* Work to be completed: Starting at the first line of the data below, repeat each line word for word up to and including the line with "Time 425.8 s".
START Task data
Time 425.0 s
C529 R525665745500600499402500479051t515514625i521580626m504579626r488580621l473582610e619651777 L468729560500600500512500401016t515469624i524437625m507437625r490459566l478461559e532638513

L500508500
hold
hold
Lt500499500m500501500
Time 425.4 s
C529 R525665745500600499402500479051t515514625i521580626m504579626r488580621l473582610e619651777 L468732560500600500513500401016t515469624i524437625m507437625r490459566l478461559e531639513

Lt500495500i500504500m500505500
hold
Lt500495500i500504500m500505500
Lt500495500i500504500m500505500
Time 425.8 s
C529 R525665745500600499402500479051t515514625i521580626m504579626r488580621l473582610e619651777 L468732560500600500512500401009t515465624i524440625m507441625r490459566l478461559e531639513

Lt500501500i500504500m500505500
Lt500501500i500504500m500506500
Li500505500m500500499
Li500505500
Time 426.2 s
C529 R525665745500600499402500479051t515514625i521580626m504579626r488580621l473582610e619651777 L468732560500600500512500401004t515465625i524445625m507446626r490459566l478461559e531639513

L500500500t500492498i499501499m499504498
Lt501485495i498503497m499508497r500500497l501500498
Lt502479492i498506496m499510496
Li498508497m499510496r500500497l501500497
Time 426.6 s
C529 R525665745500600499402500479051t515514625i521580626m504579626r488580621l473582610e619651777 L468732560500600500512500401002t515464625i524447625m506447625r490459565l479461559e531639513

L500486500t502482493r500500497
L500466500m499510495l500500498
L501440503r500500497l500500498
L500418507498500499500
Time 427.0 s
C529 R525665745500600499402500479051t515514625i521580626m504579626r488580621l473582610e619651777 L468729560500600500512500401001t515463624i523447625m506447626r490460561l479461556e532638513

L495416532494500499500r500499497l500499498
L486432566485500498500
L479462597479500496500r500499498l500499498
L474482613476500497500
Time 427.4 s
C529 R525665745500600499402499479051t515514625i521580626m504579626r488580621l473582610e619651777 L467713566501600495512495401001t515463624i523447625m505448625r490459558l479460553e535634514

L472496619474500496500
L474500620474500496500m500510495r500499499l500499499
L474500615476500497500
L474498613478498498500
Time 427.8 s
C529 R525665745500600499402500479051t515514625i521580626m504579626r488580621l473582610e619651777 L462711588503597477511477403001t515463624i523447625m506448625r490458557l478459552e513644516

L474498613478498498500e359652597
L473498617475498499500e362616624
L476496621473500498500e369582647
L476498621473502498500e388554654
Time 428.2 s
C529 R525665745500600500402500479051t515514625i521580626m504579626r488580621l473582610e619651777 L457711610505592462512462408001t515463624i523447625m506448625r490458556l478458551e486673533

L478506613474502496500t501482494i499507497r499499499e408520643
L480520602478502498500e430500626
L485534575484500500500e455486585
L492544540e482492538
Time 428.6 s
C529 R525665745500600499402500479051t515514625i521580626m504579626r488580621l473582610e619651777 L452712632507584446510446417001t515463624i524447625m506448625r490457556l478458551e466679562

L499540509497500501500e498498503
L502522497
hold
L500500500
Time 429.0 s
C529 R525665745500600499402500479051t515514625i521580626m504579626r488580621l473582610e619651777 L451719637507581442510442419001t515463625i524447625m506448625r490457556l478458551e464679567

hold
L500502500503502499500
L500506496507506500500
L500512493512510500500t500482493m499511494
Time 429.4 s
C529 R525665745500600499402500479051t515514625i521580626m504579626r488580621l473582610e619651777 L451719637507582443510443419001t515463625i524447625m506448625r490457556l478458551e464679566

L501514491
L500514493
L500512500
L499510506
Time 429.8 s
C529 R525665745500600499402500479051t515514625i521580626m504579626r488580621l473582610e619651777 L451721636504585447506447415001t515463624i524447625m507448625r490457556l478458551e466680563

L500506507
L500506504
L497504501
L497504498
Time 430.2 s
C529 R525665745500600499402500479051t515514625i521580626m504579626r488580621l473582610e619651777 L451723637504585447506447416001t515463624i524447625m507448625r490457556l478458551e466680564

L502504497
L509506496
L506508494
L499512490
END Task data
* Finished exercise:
Time 425.0 s
C529 R525665745500600499402500479051t515514625i521580626m504579626r488580621l473582610e619651777 L468729560500600500512500401016t515469624i524437625m507437625r490459566l478461559e532638513

L500508500
hold
hold
Lt500499500m500501500
Time 425.4 s
C529 R525665745500600499402500479051t515514625i521580626m504579626r488580621l473582610e619651777 L468732560500600500513500401016t515469624i524437625m507437625r490459566l478461559e531639513

Lt500495500i500504500m500505500
hold
Lt500495500i500504500m500505500
Lt500495500i500504500m500505500
Time 425.8 s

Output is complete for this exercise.